The use of kernels largely enriched the applicability of the SVM to nonlinear decision functions [66, 67, 73]. The kernel approach virtually generates nonlinear transformations of the combinations of the existing features. By using the representer theorem, a linear classifier in this nonlinear feature space can be constructed, because the kernel encodes generalized inner products of the original vectors only. Consequently, well-performing nonlinear classifiers built on training sets of almost any size in almost any feature space can be computed by using the SVM in combination with the ‘kernel trick’ [66].
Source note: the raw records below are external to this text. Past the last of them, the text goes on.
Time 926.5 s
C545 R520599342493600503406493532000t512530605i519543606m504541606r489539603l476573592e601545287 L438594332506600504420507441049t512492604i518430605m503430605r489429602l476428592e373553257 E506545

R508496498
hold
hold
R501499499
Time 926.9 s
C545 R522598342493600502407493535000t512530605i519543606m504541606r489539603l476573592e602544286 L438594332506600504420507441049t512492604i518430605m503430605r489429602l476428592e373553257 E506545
This method has still a few limitations, however. It was originally designed for separable classes, hence it suffers when high overlap occurs. The use of slack variables, necessary for handling such an overlap, leads to a large number of support vectors and, consequently, to a large VC dimension. In such cases,other learning procedures have to be preferred. Another difficulty is that the class of admissible kernels is very narrow to guarantee the optimal solution.A kernel K has to be (conditionally) positive semidefinite (cpd) functions of two variables as only then it can be interpreted as a generalized inner product in reproducing kernel Hilbert space induced by K. Kernels were first considered as functions in Euclidean vector spaces, but they are now also designed to handle more general representations. Special-purpose kernels are defined in a number of applications such as text processing and shape recognition, in which good features are difficult to obtain. They use background knowledge from the application in which similarities between objects are defined in such a way that a proper kernel can be constructed. The difficulty is, again, the strong requirement of kernels as being cpd.
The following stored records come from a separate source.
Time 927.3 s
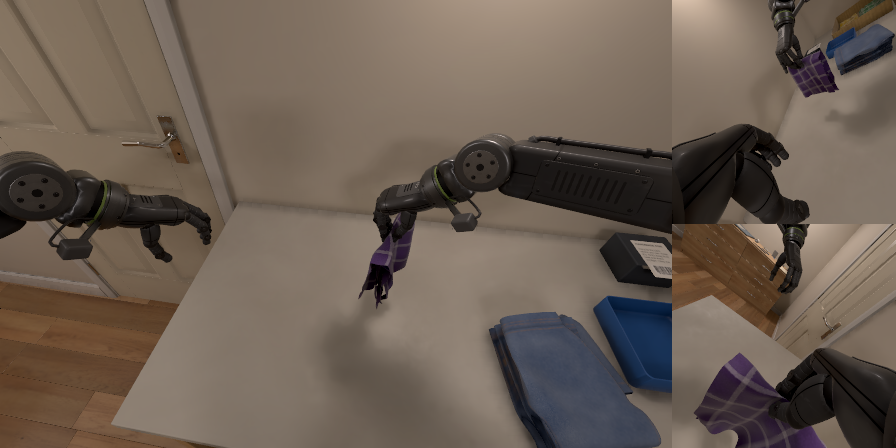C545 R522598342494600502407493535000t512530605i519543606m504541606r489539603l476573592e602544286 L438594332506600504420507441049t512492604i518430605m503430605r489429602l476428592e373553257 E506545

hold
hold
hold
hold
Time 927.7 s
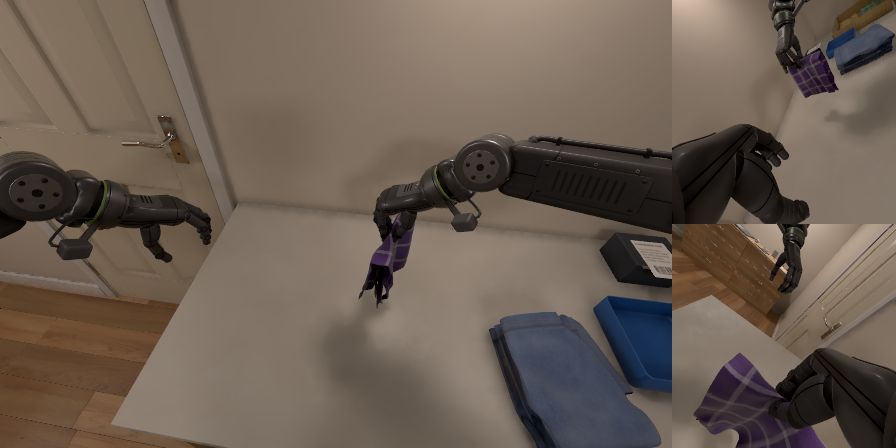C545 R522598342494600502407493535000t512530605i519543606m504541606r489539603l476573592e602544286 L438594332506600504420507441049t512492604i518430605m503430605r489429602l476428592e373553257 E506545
The next step is the so-called dissimilarity representation [56] in which general proximity measures between objects can be used for their representation.The measure itself may be arbitrary, provided that it is meaningful for the problem. Proximity plays a key role in the quest for an integrated structural and statistical learning model, since it is a natural bridge between these two approaches [6, 56]. Proximity is the basic quality to capture the characteristics of a set objects forming a group. It can be defined in various ways and contexts, based on sensory measurements, numerical descriptions, sequences, graphs, relations and other non-vectorial representations, as well as their combinations. A representation based on proximities is, therefore,universal.



Although some foundations are laid down [56], the ways for effective learning from general proximity representations are still to be developed. Since measures may not belong to the class of permissable kernels, the traditional SVM, as such, cannot be used. There exist alternative interpretations of indefinite kernels and their relation to pseudo-Euclidean and Krein spaces[38, 50, 55, 56, 58], in which learning is possible for non-Euclidean representations.In general, proximity representations are embedded into suitable vector spaces equipped with a generalized inner product or norm, in which numerical techniques can either be developed or adapted from the existing ones. It has been experimentally shown that many classification techniques may perform well for general dissimilarity representations.